The nesting is as follows:

  • X server (also known as a display) is the thing you talk to with the X11 protocol. An XID (such as a window ID, GC ID, pixmap ID, etc.) will be unique within a display. Traditionally a display has one keyboard and one mouse, though it's more complex these days.

  • an X screen corresponds 1-to-1 with a Root Window. A root window is a window with no parent (root of the window tree). All non-root windows are children (or children of children, etc.) of the root window.

  • a window is a rectangular area within a screen. Windows are arranged in a hierarchical tree, where parent windows clip their children (child windows can be located entirely or partially outside the extents of the parent, but only the part inside the parent is visible). ("Rectangular" is a slight lie, you can really apply a shape mask, but forget it for now.)

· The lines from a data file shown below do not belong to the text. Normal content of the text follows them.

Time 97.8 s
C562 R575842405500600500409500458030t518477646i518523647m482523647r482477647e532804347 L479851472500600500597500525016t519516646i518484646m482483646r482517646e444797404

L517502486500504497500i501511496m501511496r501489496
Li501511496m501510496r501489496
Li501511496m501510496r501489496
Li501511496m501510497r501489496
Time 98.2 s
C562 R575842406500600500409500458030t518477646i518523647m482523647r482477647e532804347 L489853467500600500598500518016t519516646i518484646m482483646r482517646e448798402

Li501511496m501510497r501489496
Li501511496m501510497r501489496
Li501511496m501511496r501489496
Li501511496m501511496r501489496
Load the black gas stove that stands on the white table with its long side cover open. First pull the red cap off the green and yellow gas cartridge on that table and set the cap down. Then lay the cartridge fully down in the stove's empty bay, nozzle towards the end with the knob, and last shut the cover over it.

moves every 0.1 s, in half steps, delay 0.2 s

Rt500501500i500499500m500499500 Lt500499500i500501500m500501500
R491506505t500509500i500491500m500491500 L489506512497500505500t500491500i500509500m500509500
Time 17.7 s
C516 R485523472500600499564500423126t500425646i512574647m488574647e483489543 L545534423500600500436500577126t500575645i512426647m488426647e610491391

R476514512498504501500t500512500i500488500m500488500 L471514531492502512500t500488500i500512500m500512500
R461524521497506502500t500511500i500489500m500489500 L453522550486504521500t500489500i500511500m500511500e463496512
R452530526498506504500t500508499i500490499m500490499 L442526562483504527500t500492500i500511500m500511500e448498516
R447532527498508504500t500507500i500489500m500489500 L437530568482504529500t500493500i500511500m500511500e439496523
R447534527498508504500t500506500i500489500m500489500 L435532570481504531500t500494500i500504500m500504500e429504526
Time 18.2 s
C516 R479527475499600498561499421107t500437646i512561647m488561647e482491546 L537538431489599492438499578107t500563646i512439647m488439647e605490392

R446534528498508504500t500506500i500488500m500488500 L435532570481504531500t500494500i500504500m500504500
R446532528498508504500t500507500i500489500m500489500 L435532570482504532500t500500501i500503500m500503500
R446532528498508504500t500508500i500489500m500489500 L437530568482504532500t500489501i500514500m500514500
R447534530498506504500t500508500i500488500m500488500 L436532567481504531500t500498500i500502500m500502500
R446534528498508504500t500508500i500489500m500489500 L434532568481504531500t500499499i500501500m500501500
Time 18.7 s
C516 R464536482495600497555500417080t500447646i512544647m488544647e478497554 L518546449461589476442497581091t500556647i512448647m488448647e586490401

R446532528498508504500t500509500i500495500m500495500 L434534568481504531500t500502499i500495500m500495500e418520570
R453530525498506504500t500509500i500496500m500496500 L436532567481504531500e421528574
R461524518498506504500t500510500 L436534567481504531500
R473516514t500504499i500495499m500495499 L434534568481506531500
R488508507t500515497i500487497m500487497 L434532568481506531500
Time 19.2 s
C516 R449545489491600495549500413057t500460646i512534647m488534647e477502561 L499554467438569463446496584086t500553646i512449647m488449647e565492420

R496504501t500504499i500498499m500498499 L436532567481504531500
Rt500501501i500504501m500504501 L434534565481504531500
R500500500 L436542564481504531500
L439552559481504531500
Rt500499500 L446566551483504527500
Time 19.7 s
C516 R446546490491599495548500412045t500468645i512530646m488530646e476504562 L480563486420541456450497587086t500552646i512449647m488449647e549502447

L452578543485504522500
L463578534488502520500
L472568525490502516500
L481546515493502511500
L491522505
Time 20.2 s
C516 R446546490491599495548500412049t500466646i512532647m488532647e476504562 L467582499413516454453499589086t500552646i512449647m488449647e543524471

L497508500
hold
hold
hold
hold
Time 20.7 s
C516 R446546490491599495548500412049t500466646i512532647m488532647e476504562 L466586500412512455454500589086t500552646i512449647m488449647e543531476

  • a physical monitor may or may not correspond to a screen. TwinView and Xinerama are names for features that extend one screen across two or more monitors. Each monitor can be its own screen or can be a part of a multi-monitor screen.

Traditionally, windows cannot be moved to a different screen, because screens could have different hardware properties (such as different bit depths). With TwinView or Xinerama you can move windows around among monitors, with screen-per-monitor you can't. All screens on a display share the same input devices though (mouse and keyboard).

If they are indeed two different X servers (see Havoc's explanation for that), then you would need to do something like:

Display displays[2];

displays[0] = XOpenDisplay(":0.0");
displays[1] = XOpenDisplay(":1.0");

[...]

window[0] = XCreateSimpleWindow(displays[0], XDefaultRootWindow(displays[0]),
                                0, 0, width, height, 0, 0, 0);
window[1] = XCreateSimpleWindow(displays[1], XDefaultRootWindow(displays[1]),
                                0, 0, width, height, 0, 0, 0);

If they're different X screens on the same X server, then the displays would be :0.0 and :0.1 instead. (And that's all assuming the simplest case of just those X servers, without additional X servers on other VT's or virtual X servers like Xvfb, Xnest, or Xephyr.)

Of course, any serious GUI programming would be done with a toolkit such as GTK+ or Qt, not raw Xlib calls.

Above the given answers, take a look on DMX (distributed multihead) which allows one to combine multiple X servers/screens into one large screen, served by a separate X server that dispatches the commands to its slave servers.